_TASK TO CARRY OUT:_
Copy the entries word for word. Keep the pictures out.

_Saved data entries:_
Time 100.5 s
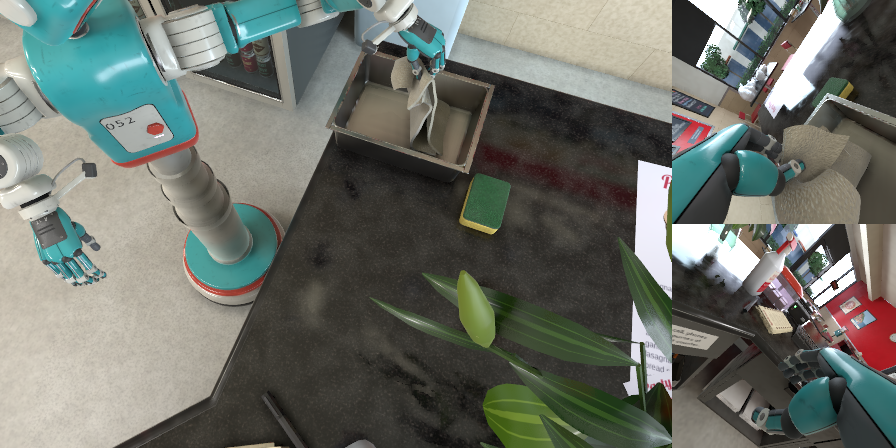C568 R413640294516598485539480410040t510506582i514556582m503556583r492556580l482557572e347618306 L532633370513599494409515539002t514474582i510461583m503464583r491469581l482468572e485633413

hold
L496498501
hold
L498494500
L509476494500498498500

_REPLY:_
Time 100.5 s
C568 R413640294516598485539480410040t510506582i514556582m503556583r492556580l482557572e347618306 L532633370513599494409515539002t514474582i510461583m503464583r491469581l482468572e485633413

hold
L496498501
hold
L498494500
L509476494500498498500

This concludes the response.